這固然由于編著者的眼光不似前人偏執(zhí)酸澀,但根本的原因則在于魏晉社會尤其士族階層思想的解放和習俗的變化。干寶《晉紀·總論》指斥晉時婦女怠于勞作,卻每每“先時而婚,任情而動,故皆不恥淫逸之過,不拘妒忌之惡。有逆于舅姑,有反易剛柔”,而葛洪《抱樸子外篇·疾謬篇》在強烈抨擊“今俗婦女”廢其紡織與烹飪之“正務”的同時,更用文學化的筆法描述她們找各種理由出游,“承星舉火,不已于行。多將侍從,暐曄盈路。婢使吏卒,錯雜如市。尋道褻謔,可憎可惡。或宿于他門,或冒夜而返。游戲佛寺,觀視漁畋。登高臨水,去境慶吊。開車褰幃,周章城邑。杯觴路酌,弦歌行奏”,以為不可忍。當然,他們將分別的現(xiàn)象匯聚為一片,夸張是難免的,實情未必如此嚴重,但也足以說明魏晉時代上層婦女獲得了較前人遠為寬松的生活環(huán)境,多少有了展現(xiàn)自我的舞臺。
一
《世說新語》記女性事跡,以《賢媛》一篇為集中,而在其他各篇亦間有涉及。“賢”就本義而言,雖然與能力有關,卻主要是道德意義上的褒詞,用于“媛”,首先是要求合于“婦德”的規(guī)定。而《世說》的《賢媛》篇,特別是魏晉人物,正如余嘉錫《世說新語箋疏》所批評的:“唯陶母能教子,為有母儀,余多以才智著,于婦德鮮可稱者。”所以余先生認為“殊覺不稱其名”。這表明在本書編著者的立場上,“賢”的含義已經(jīng)有了擴展,他們認為女性的才智也是十分可貴的。

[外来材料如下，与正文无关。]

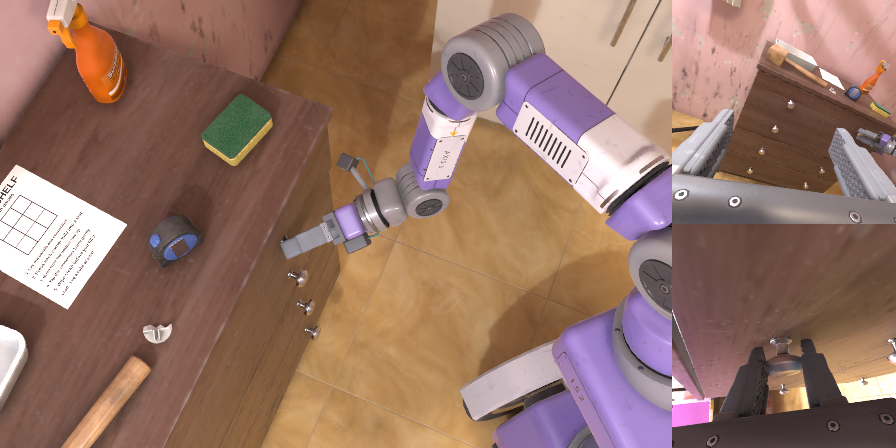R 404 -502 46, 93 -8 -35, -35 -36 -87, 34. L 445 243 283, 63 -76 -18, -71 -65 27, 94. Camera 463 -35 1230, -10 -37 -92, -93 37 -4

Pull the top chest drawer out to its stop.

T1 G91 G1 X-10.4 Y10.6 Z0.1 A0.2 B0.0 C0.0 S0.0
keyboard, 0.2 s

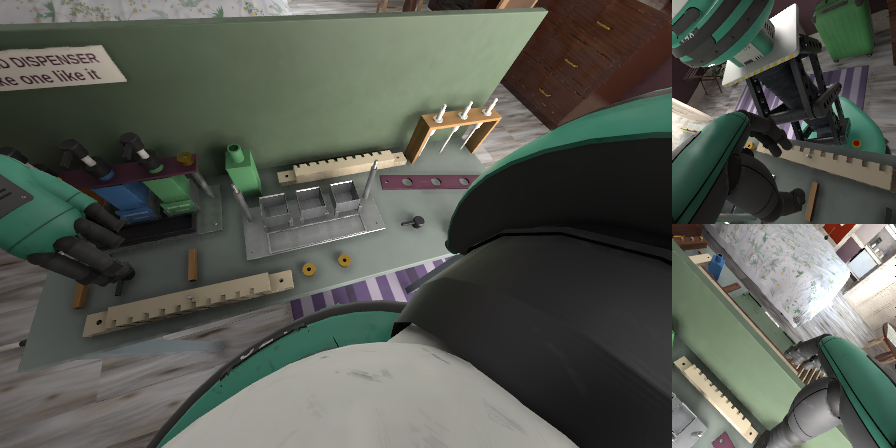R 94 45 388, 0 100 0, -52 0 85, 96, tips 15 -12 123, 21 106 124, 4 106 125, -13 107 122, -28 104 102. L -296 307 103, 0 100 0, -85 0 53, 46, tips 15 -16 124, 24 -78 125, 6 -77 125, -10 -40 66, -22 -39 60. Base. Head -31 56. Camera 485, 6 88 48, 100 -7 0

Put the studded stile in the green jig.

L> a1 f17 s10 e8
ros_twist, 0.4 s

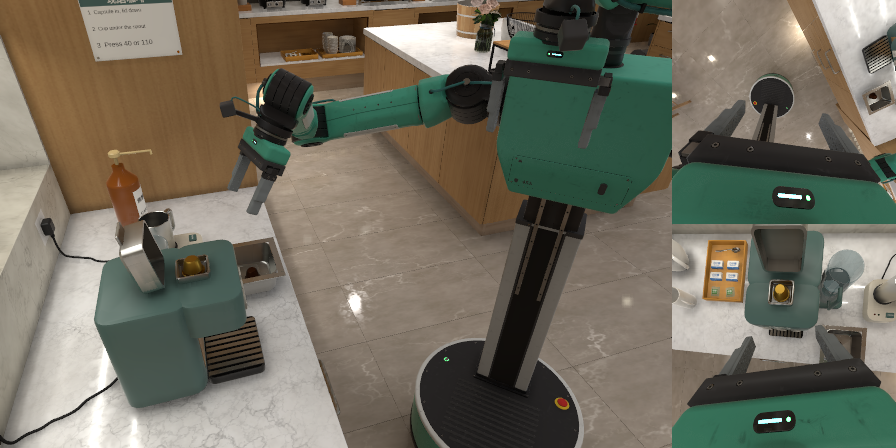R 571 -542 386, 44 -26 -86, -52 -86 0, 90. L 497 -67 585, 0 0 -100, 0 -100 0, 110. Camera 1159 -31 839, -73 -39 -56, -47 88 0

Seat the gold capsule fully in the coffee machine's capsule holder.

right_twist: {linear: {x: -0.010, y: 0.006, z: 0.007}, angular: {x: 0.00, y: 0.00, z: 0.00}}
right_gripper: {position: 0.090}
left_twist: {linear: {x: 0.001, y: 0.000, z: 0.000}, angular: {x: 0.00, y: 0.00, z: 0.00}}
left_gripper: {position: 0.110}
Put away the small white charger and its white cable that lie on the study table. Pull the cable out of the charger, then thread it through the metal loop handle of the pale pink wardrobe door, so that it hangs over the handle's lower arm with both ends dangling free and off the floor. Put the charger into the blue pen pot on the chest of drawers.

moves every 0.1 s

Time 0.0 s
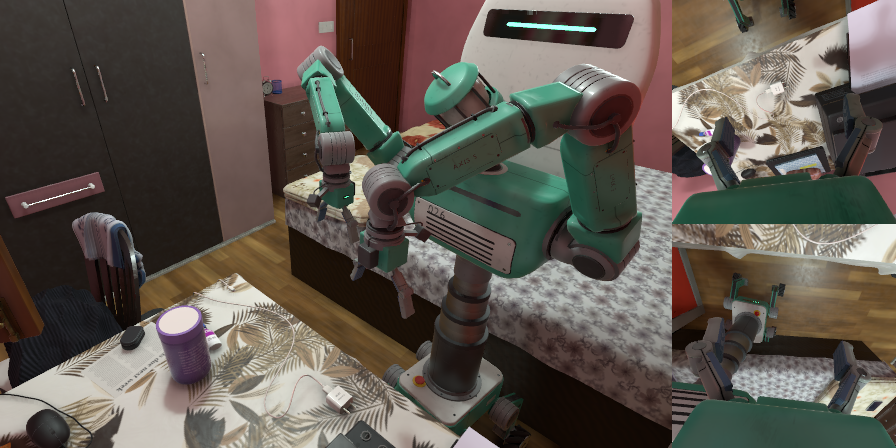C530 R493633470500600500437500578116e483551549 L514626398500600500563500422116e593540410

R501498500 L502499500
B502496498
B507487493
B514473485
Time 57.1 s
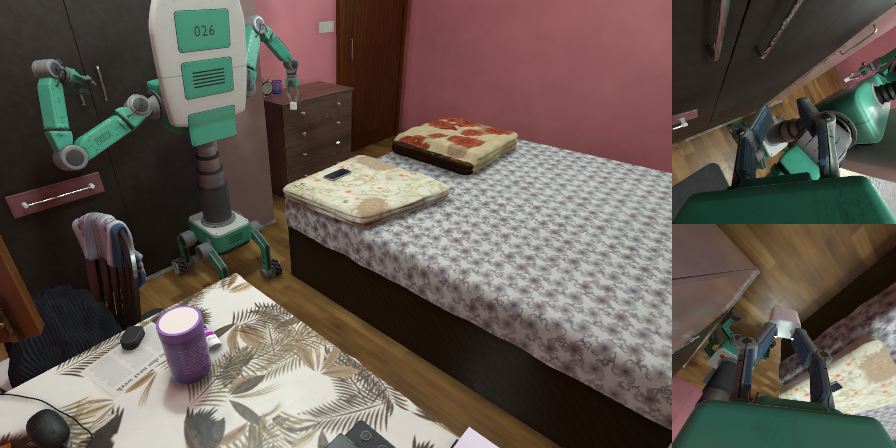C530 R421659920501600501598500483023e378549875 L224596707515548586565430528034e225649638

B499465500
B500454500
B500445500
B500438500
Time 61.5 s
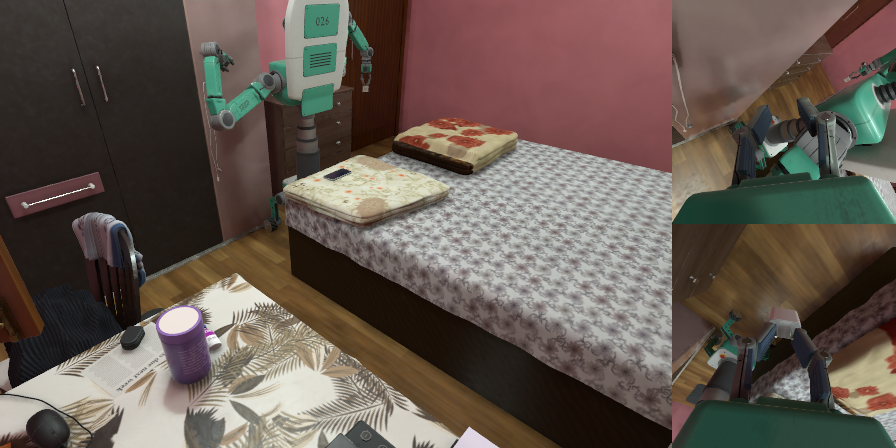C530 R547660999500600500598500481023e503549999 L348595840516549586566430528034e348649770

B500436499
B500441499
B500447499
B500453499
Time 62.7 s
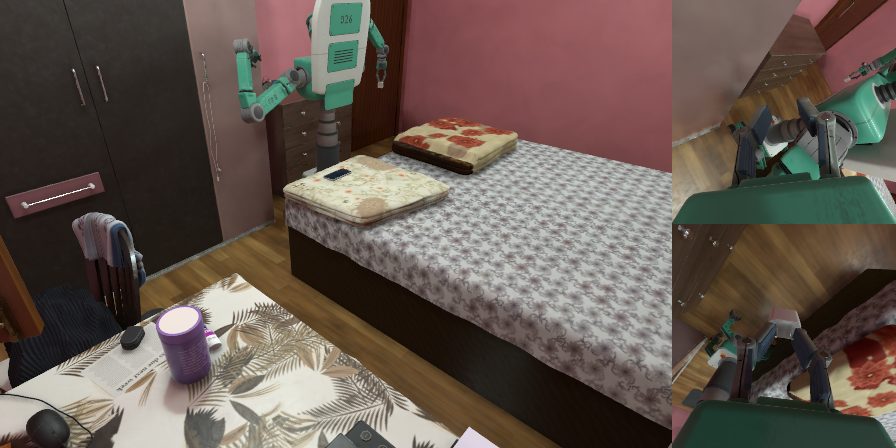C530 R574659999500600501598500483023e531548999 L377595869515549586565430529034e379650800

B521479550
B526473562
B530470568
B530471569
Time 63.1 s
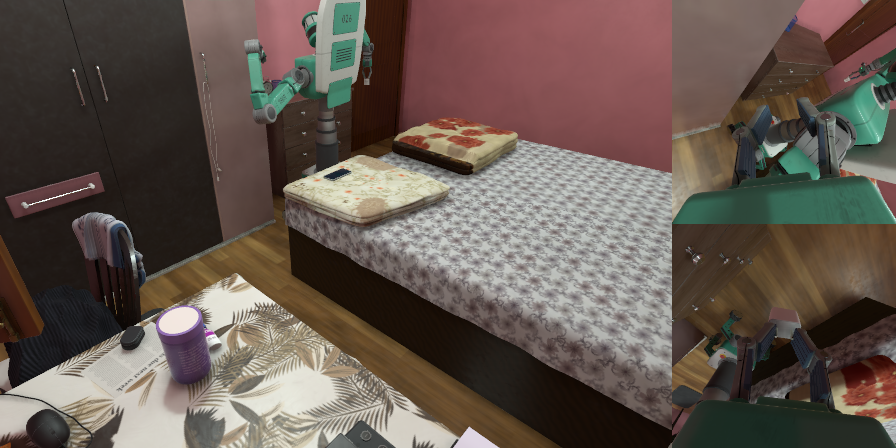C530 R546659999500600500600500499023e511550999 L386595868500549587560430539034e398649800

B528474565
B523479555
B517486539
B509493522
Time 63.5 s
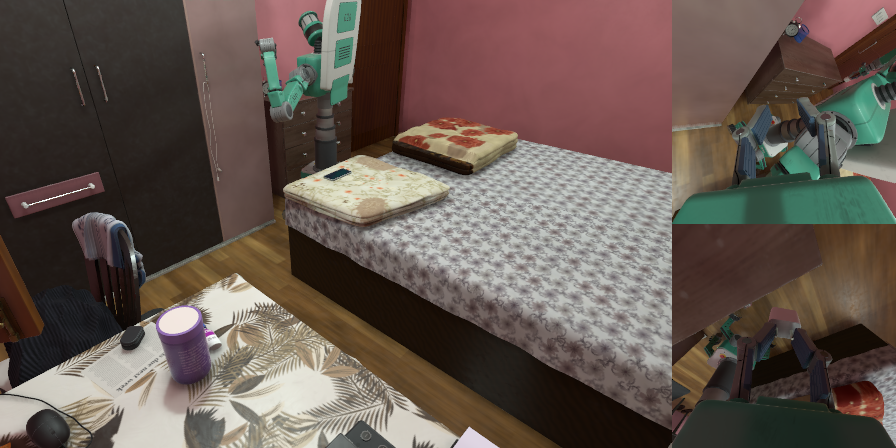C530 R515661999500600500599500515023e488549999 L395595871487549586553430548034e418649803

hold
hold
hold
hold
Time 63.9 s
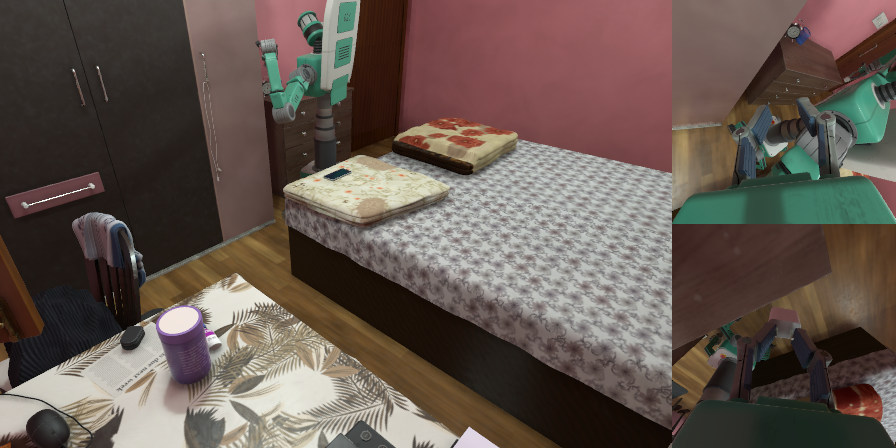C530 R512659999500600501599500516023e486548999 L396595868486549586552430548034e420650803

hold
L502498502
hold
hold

許允為吏部郎,多用其鄉(xiāng)里,魏明帝遣虎賁收之。其婦出誡允曰:“明主可以理奪,難以情求。”既至,帝核問之。允對曰:“‘舉爾所知。’臣之鄉(xiāng)人,臣所知也。陛下檢校為稱職與不?若不稱職,臣受其罪。”既檢校,皆官得其人,于是乃釋。允衣服敗壞,詔賜新衣。初,允被收,舉家號哭。阮新婦自若云:“勿憂,尋還。”作粟粥待,頃之允至。(《賢媛》7)
許允為晉景王所誅,門生走入告其婦。婦正在機中,神色不變,曰:“蚤知爾耳!”門人欲藏其兒,婦曰:“無豫諸兒事。”后徙居墓所,景王遣鐘會看之,若才流及父,當收。兒以咨母。母曰:“汝等雖佳,才具不多,率胸懷與語,便無所憂。不須極哀,會止便止。又可少問朝事。”兒從之。會反以狀對,卒免。(《賢媛》8)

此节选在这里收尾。